The bill would revise the Innovation Development and Economy Act to (1) expand local taxing authority for tourism-related admissions within STAR bond districts; (2) tighten approval thresholds for new STAR bond districts created on or after January 1, 2025; and (3) revise multiple statutory definitions and revenue-capturing rules to target larger, destination-oriented development projects.

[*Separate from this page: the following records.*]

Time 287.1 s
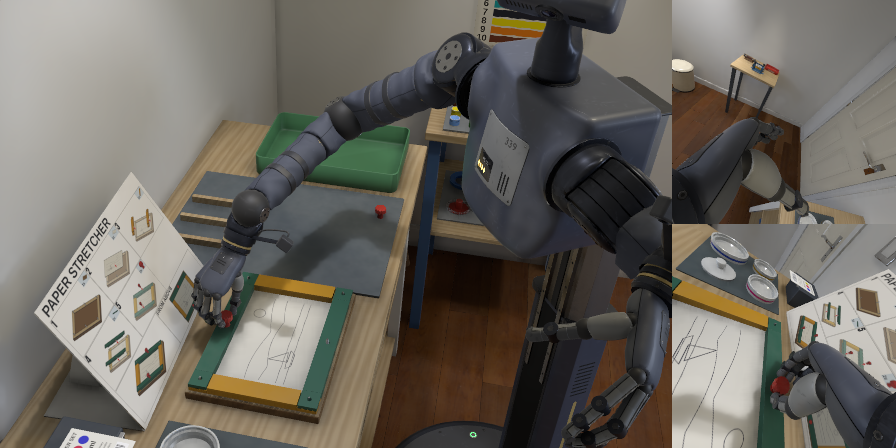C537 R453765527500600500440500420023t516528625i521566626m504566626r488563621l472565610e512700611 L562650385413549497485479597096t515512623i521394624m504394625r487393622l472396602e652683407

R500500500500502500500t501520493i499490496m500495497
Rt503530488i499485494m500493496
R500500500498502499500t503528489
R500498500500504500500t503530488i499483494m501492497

Key provisions and changes

  • Tourism/admissions tax:

    • Allows corporate authorities of non–home-rule political subdivisions that have established a STAR bond district to impose a tourism tax on admissions and amusements within the district.
    • Tax rate limited to a maximum of 9% of gross receipts from admission/amusement charges.
    • Tax may be imposed only in 0.25% increments.
    • The Illinois Department of Revenue (IDOR) would collect and enforce this tax and related civil penalties.
  • STRONGER approval thresholds for STAR districts (for districts created on or after Jan 1, 2025):

    • Director of Revenue may approve a district only after finding the proposed plan meets numerous conditions, including:
    • Eligible area designation (see below).
    • Projected minimum capital investment: $500,000,000.
    • Projected annual gross sales revenues: at least $100,000,000.
    • Projected job creation: at least 1,500 new jobs and 5,000 construction jobs.
    • Projected visitation: more than 1,000,000 visitors annually.
    • Inclusion of potential destination and entertainment users.
    • A statement explaining substantial economic benefit to state and region.
    • Any other requirements the Director deems appropriate.
  • Definitions revised (examples):

    • “Amusement park user”: primary entertainment use, occupies at least 50 acres, and makes an initial capital investment of not less than $150,000,000.
    • “Destination user” (retail): increases sales floor area threshold to 150,000 square feet; must demonstrate at least 30% of customers travel from 75+ miles or out-of-state; minimum initial capital investment of $30,000,000.
    • “Eligible area”:
    • For districts before Jan 1, 2025: contiguous 250–500 acres, adjacent to interstate, within one mile of two state highways, etc.
    • For districts on/after Jan 1, 2025: contiguous 500–900 acres, at least 90% undeveloped, within 20 miles of another state, located in a county with population under 300,000, and other standards (text truncated in source).
  • Revenue definition:

    • “Local sales tax increment” expanded to include local sales tax on purchases by amusement park users (for taxes administered by IDOR).

Who would be affected

  • Local governments (non–home-rule municipalities/counties) that host STAR bond districts — would gain conditional authority to impose an admissions/tourism tax and face stricter district-approval criteria.
  • Developers and prospective STAR bond projects — higher minimum size, investment, revenue, visitation, and job-creation thresholds would concentrate eligibility on very large destination projects.
  • Businesses operating inside STAR bond districts (amusement parks, large retail/destination users) — subject to the new admissions tax and included in local sales tax increment calculations.
  • Illinois Department of Revenue — expanded role in tax collection, enforcement, and approval findings for STAR bond district creation.

Potential impacts

  • Would channel STAR bond incentives toward very large, destination-scale developments (hundreds of millions of dollars in investment and large employment/visitation targets).
  • Could expand local revenue via admissions taxes (up to 9%) but centralize collection and enforcement with IDOR.
  • Smaller or urban STAR bond concepts would likely be ineligible under the tightened size/undercapitalization rules for post‑2025 districts.
  • Could shift where STAR bond districts are located (e.g., counties under 300,000 population and near other states) per the new eligible-area criteria.

Procedural / timeline notes

  • Introduced Feb 7, 2025; first reading noted same day. Legislative record also lists subsequent referrals to various committees. The bill did not advance to enactment and is listed as “Died In Committee.”

Compiled from official sources — confirm details with the bill’s official record.